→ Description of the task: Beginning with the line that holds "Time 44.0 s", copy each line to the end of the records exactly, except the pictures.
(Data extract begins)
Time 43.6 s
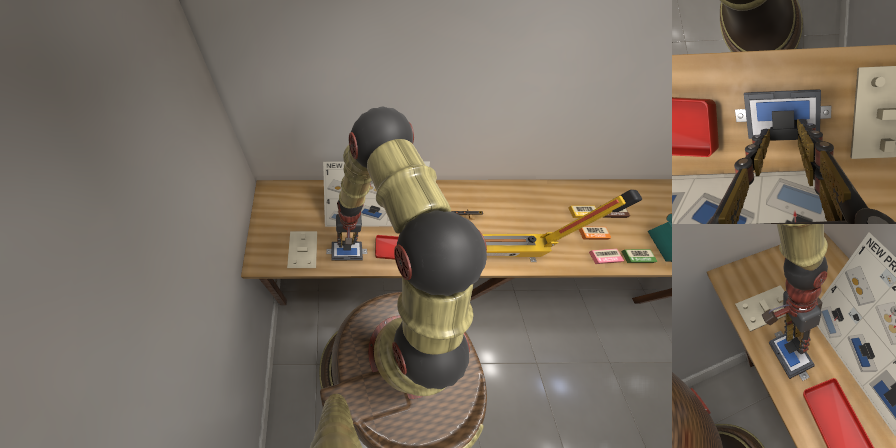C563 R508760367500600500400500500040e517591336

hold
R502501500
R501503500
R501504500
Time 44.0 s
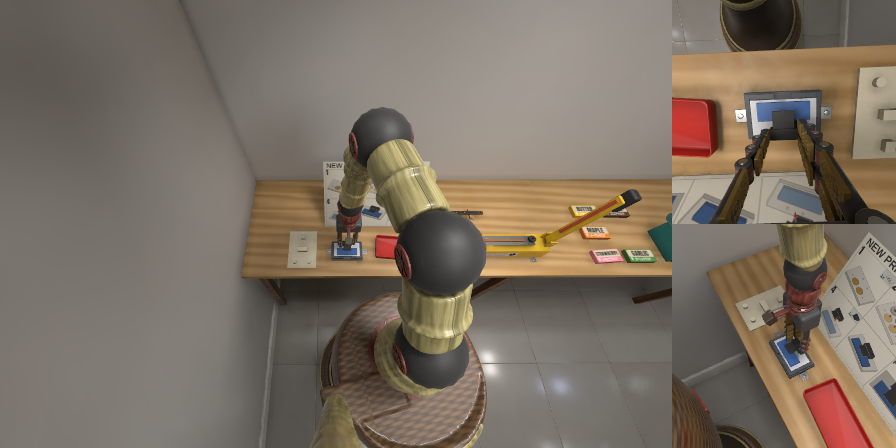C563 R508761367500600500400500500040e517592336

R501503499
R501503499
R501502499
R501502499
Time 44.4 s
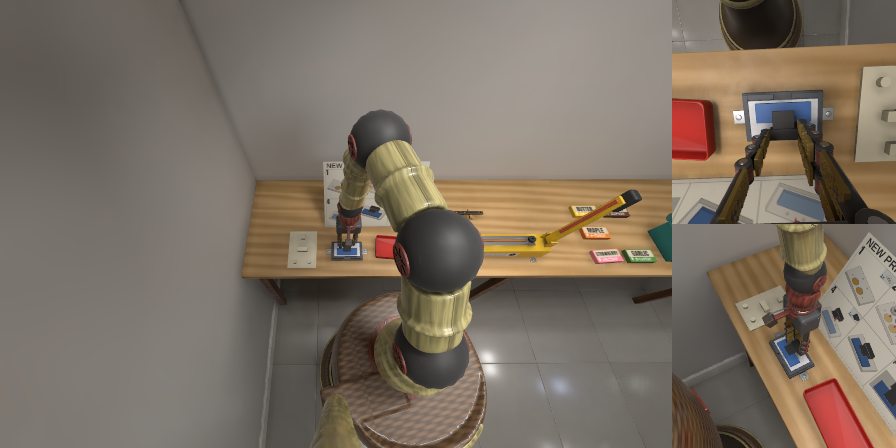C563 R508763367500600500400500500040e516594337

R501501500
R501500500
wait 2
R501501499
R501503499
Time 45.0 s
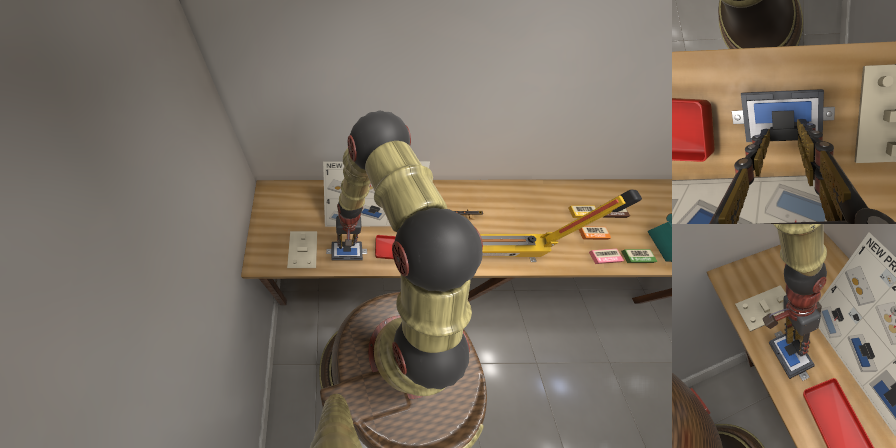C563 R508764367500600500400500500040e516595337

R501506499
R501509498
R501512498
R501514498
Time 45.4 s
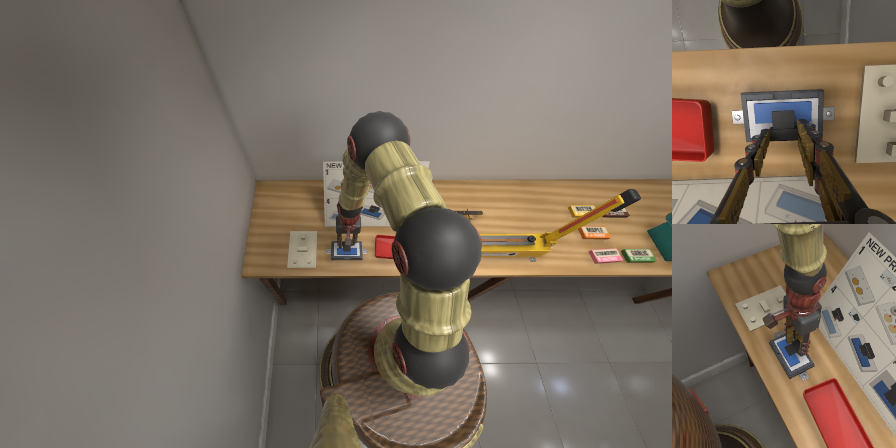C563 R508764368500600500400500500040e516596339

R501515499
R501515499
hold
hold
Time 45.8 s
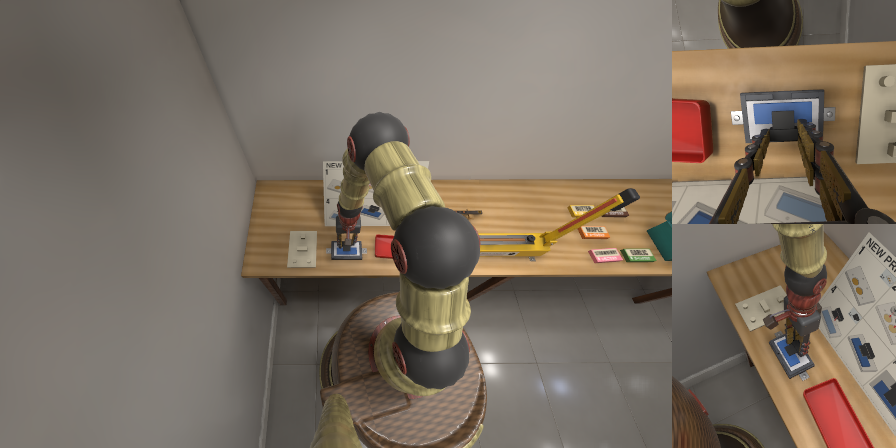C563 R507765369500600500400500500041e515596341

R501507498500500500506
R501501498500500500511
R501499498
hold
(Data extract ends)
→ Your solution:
Time 44.0 s
C563 R508761367500600500400500500040e517592336

R501503499
R501503499
R501502499
R501502499
Time 44.4 s
C563 R508763367500600500400500500040e516594337

R501501500
R501500500
wait 2
R501501499
R501503499
Time 45.0 s
C563 R508764367500600500400500500040e516595337

R501506499
R501509498
R501512498
R501514498
Time 45.4 s
C563 R508764368500600500400500500040e516596339

R501515499
R501515499
hold
hold
Time 45.8 s
C563 R507765369500600500400500500041e515596341

R501507498500500500506
R501501498500500500511
R501499498
hold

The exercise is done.